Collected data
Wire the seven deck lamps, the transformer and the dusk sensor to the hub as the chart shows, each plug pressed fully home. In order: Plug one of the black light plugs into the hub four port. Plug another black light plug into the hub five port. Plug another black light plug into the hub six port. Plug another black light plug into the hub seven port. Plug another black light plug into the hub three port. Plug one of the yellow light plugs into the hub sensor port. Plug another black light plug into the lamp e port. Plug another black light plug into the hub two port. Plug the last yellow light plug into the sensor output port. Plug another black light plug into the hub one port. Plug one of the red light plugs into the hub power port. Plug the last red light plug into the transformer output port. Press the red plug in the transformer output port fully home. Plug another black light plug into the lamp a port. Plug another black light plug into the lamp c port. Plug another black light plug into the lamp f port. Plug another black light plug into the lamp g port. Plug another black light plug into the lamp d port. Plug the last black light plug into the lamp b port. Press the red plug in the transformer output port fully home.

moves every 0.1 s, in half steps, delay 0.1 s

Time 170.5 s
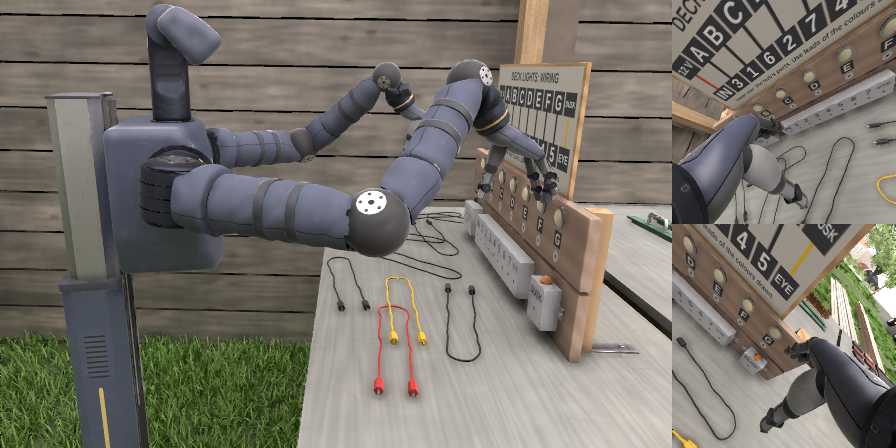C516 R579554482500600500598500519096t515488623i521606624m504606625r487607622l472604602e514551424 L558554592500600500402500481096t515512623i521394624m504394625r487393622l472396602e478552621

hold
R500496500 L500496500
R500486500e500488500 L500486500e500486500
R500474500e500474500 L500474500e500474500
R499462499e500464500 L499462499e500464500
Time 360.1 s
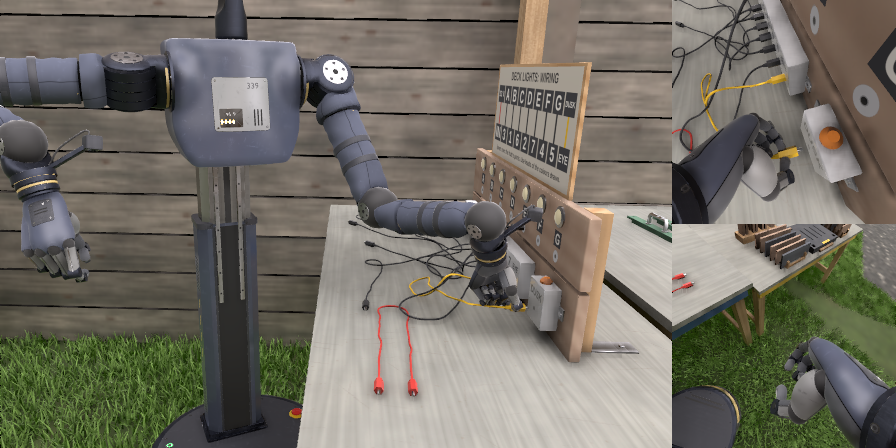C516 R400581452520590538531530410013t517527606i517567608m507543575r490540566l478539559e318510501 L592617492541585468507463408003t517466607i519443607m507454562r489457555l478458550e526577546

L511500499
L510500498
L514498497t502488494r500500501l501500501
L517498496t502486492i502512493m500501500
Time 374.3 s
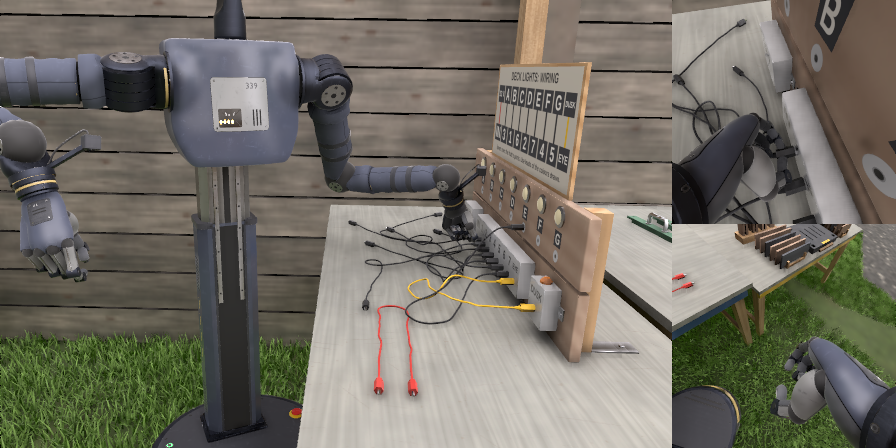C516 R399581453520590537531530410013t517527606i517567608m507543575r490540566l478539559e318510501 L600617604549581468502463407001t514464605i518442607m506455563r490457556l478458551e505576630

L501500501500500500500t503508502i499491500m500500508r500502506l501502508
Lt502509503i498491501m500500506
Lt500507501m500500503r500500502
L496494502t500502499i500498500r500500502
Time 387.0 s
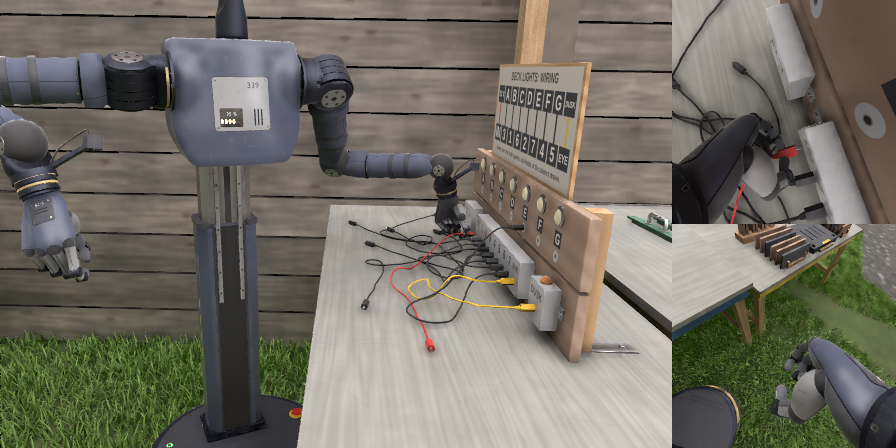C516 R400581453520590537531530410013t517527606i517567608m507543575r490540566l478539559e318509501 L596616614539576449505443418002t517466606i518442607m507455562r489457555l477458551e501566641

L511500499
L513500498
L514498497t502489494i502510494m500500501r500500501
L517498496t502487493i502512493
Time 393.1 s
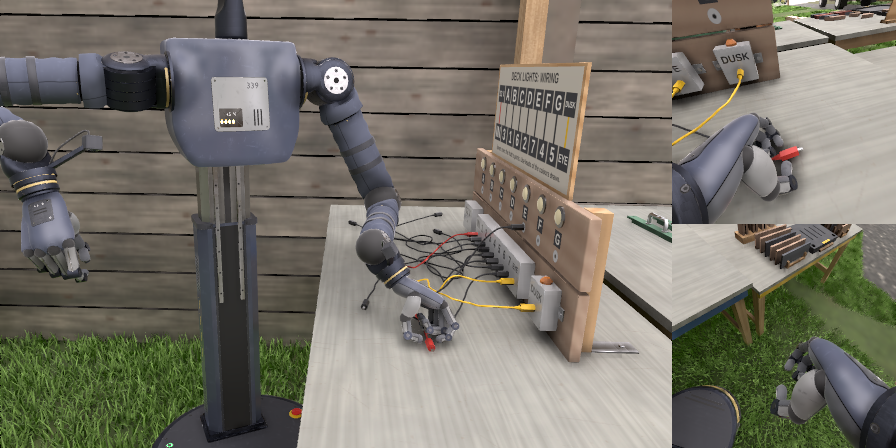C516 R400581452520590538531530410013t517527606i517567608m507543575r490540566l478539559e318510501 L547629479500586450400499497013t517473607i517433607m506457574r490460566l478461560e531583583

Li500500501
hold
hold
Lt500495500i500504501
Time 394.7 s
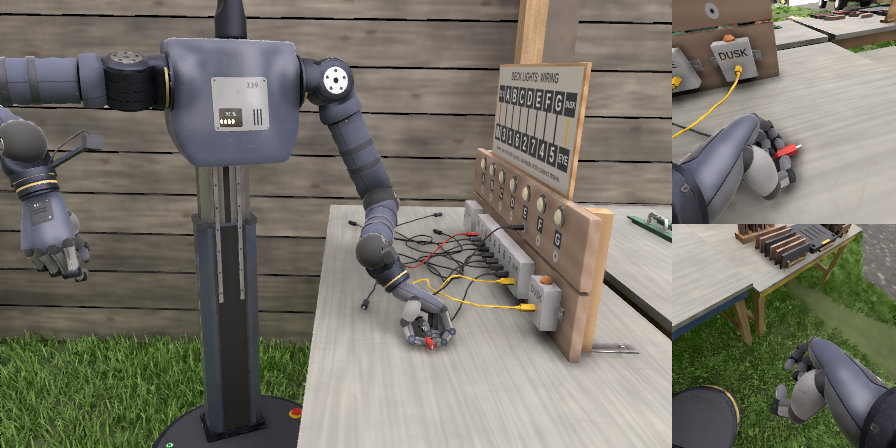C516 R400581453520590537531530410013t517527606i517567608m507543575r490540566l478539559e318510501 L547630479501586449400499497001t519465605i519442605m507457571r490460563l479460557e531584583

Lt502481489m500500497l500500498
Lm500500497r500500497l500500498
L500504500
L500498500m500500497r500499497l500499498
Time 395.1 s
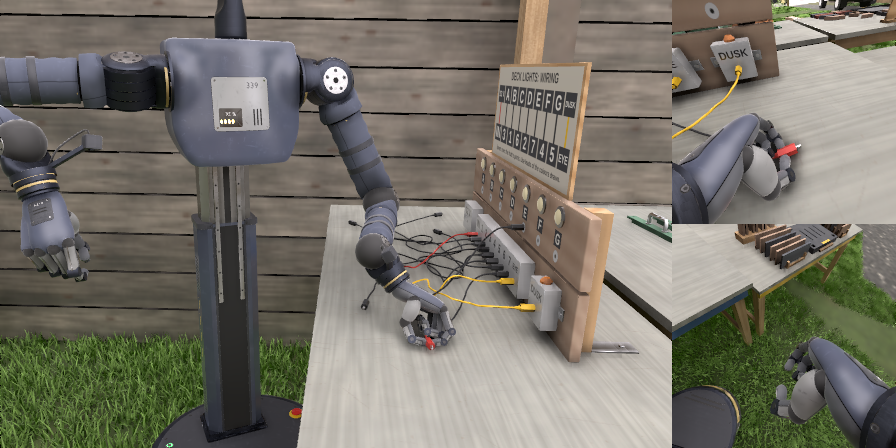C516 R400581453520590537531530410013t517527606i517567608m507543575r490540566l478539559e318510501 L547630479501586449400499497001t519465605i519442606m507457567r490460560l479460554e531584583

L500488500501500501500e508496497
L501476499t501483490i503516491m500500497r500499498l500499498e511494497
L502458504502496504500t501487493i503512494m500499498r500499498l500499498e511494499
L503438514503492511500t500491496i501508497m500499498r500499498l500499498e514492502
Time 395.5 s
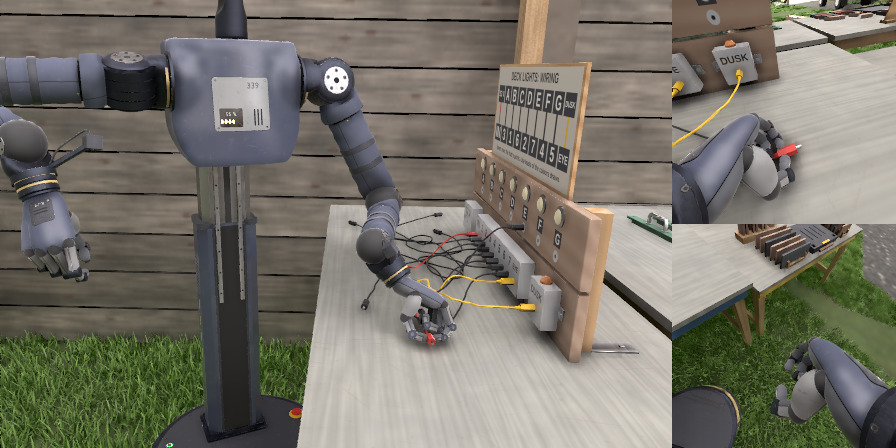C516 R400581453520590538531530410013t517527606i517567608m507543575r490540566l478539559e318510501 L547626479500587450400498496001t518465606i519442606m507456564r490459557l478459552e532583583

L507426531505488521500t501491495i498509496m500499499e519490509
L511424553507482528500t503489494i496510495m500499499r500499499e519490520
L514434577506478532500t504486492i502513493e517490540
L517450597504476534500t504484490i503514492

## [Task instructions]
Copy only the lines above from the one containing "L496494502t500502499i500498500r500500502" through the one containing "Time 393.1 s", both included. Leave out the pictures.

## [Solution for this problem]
L496494502t500502499i500498500r500500502
Time 387.0 s
C516 R400581453520590537531530410013t517527606i517567608m507543575r490540566l478539559e318509501 L596616614539576449505443418002t517466606i518442607m507455562r489457555l477458551e501566641

L511500499
L513500498
L514498497t502489494i502510494m500500501r500500501
L517498496t502487493i502512493
Time 393.1 s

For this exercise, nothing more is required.